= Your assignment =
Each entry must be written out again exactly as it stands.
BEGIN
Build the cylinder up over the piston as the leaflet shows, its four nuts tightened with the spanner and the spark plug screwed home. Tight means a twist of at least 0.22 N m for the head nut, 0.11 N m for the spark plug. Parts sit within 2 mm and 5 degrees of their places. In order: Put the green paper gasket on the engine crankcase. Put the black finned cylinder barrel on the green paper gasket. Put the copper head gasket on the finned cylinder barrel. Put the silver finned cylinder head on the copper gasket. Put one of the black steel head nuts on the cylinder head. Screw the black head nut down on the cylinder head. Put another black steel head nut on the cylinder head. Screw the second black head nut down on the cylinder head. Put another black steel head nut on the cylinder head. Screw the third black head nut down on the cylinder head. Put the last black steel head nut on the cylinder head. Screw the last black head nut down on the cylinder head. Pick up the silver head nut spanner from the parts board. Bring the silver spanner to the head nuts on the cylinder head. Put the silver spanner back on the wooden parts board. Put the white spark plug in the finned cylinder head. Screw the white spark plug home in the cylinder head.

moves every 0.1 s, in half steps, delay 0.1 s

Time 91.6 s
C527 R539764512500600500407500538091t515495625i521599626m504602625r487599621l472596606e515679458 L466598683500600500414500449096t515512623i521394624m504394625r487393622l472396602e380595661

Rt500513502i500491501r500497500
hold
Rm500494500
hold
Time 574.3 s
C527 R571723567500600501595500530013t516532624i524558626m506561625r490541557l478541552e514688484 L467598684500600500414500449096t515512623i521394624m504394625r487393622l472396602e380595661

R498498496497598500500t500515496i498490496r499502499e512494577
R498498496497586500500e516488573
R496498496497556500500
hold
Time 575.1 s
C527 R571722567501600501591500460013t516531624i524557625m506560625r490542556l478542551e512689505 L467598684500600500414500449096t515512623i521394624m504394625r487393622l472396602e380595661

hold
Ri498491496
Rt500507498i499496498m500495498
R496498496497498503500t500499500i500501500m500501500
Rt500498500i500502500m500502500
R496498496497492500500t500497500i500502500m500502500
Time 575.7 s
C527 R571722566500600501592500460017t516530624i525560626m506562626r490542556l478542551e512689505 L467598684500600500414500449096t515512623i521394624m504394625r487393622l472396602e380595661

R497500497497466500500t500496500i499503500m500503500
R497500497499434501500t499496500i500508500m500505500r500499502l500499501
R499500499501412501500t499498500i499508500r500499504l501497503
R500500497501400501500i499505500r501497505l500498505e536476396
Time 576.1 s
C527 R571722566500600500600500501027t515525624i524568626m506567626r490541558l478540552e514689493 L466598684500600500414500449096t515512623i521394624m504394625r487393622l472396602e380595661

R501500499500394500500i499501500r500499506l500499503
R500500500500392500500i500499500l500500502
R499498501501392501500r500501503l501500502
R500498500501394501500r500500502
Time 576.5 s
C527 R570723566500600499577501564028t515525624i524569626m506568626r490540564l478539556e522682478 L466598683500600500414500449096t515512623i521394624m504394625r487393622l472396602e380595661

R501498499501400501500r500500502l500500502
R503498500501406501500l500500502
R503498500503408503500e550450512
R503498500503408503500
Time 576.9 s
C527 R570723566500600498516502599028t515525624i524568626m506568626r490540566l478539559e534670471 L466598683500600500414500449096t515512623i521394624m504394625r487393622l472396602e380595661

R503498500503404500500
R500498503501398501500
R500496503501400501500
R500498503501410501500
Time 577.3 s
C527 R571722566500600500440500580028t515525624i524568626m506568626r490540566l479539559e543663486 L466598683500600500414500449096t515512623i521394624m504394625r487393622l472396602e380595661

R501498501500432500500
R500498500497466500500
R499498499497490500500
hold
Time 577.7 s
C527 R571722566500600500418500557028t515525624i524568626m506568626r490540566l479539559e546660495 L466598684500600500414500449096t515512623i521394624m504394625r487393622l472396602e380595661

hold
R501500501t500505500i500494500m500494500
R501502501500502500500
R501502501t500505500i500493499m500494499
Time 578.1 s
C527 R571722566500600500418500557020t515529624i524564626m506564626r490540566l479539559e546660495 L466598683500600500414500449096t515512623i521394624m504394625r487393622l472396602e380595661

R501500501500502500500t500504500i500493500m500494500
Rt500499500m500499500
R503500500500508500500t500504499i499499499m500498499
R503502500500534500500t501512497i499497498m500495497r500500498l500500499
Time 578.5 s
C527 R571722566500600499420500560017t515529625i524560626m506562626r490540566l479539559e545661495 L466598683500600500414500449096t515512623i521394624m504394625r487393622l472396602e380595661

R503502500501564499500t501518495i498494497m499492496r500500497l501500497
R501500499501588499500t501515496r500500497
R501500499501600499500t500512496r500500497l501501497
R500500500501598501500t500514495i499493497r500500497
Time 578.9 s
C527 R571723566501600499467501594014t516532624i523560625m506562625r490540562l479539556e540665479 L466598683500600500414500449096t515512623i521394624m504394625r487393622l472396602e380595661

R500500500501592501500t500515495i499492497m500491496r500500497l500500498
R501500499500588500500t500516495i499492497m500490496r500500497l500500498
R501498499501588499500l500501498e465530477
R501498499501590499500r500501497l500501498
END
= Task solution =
Build the cylinder up over the piston as the leaflet shows, its four nuts tightened with the spanner and the spark plug screwed home. Tight means a twist of at least 0.22 N m for the head nut, 0.11 N m for the spark plug. Parts sit within 2 mm and 5 degrees of their places. In order: Put the green paper gasket on the engine crankcase. Put the black finned cylinder barrel on the green paper gasket. Put the copper head gasket on the finned cylinder barrel. Put the silver finned cylinder head on the copper gasket. Put one of the black steel head nuts on the cylinder head. Screw the black head nut down on the cylinder head. Put another black steel head nut on the cylinder head. Screw the second black head nut down on the cylinder head. Put another black steel head nut on the cylinder head. Screw the third black head nut down on the cylinder head. Put the last black steel head nut on the cylinder head. Screw the last black head nut down on the cylinder head. Pick up the silver head nut spanner from the parts board. Bring the silver spanner to the head nuts on the cylinder head. Put the silver spanner back on the wooden parts board. Put the white spark plug in the finned cylinder head. Screw the white spark plug home in the cylinder head.

moves every 0.1 s, in half steps, delay 0.1 s

Time 91.6 s
C527 R539764512500600500407500538091t515495625i521599626m504602625r487599621l472596606e515679458 L466598683500600500414500449096t515512623i521394624m504394625r487393622l472396602e380595661

Rt500513502i500491501r500497500
hold
Rm500494500
hold
Time 574.3 s
C527 R571723567500600501595500530013t516532624i524558626m506561625r490541557l478541552e514688484 L467598684500600500414500449096t515512623i521394624m504394625r487393622l472396602e380595661

R498498496497598500500t500515496i498490496r499502499e512494577
R498498496497586500500e516488573
R496498496497556500500
hold
Time 575.1 s
C527 R571722567501600501591500460013t516531624i524557625m506560625r490542556l478542551e512689505 L467598684500600500414500449096t515512623i521394624m504394625r487393622l472396602e380595661

hold
Ri498491496
Rt500507498i499496498m500495498
R496498496497498503500t500499500i500501500m500501500
Rt500498500i500502500m500502500
R496498496497492500500t500497500i500502500m500502500
Time 575.7 s
C527 R571722566500600501592500460017t516530624i525560626m506562626r490542556l478542551e512689505 L467598684500600500414500449096t515512623i521394624m504394625r487393622l472396602e380595661

R497500497497466500500t500496500i499503500m500503500
R497500497499434501500t499496500i500508500m500505500r500499502l500499501
R499500499501412501500t499498500i499508500r500499504l501497503
R500500497501400501500i499505500r501497505l500498505e536476396
Time 576.1 s
C527 R571722566500600500600500501027t515525624i524568626m506567626r490541558l478540552e514689493 L466598684500600500414500449096t515512623i521394624m504394625r487393622l472396602e380595661

R501500499500394500500i499501500r500499506l500499503
R500500500500392500500i500499500l500500502
R499498501501392501500r500501503l501500502
R500498500501394501500r500500502
Time 576.5 s
C527 R570723566500600499577501564028t515525624i524569626m506568626r490540564l478539556e522682478 L466598683500600500414500449096t515512623i521394624m504394625r487393622l472396602e380595661

R501498499501400501500r500500502l500500502
R503498500501406501500l500500502
R503498500503408503500e550450512
R503498500503408503500
Time 576.9 s
C527 R570723566500600498516502599028t515525624i524568626m506568626r490540566l478539559e534670471 L466598683500600500414500449096t515512623i521394624m504394625r487393622l472396602e380595661

R503498500503404500500
R500498503501398501500
R500496503501400501500
R500498503501410501500
Time 577.3 s
C527 R571722566500600500440500580028t515525624i524568626m506568626r490540566l479539559e543663486 L466598683500600500414500449096t515512623i521394624m504394625r487393622l472396602e380595661

R501498501500432500500
R500498500497466500500
R499498499497490500500
hold
Time 577.7 s
C527 R571722566500600500418500557028t515525624i524568626m506568626r490540566l479539559e546660495 L466598684500600500414500449096t515512623i521394624m504394625r487393622l472396602e380595661

hold
R501500501t500505500i500494500m500494500
R501502501500502500500
R501502501t500505500i500493499m500494499
Time 578.1 s
C527 R571722566500600500418500557020t515529624i524564626m506564626r490540566l479539559e546660495 L466598683500600500414500449096t515512623i521394624m504394625r487393622l472396602e380595661

R501500501500502500500t500504500i500493500m500494500
Rt500499500m500499500
R503500500500508500500t500504499i499499499m500498499
R503502500500534500500t501512497i499497498m500495497r500500498l500500499
Time 578.5 s
C527 R571722566500600499420500560017t515529625i524560626m506562626r490540566l479539559e545661495 L466598683500600500414500449096t515512623i521394624m504394625r487393622l472396602e380595661

R503502500501564499500t501518495i498494497m499492496r500500497l501500497
R501500499501588499500t501515496r500500497
R501500499501600499500t500512496r500500497l501501497
R500500500501598501500t500514495i499493497r500500497
Time 578.9 s
C527 R571723566501600499467501594014t516532624i523560625m506562625r490540562l479539556e540665479 L466598683500600500414500449096t515512623i521394624m504394625r487393622l472396602e380595661

R500500500501592501500t500515495i499492497m500491496r500500497l500500498
R501500499500588500500t500516495i499492497m500490496r500500497l500500498
R501498499501588499500l500501498e465530477
R501498499501590499500r500501497l500501498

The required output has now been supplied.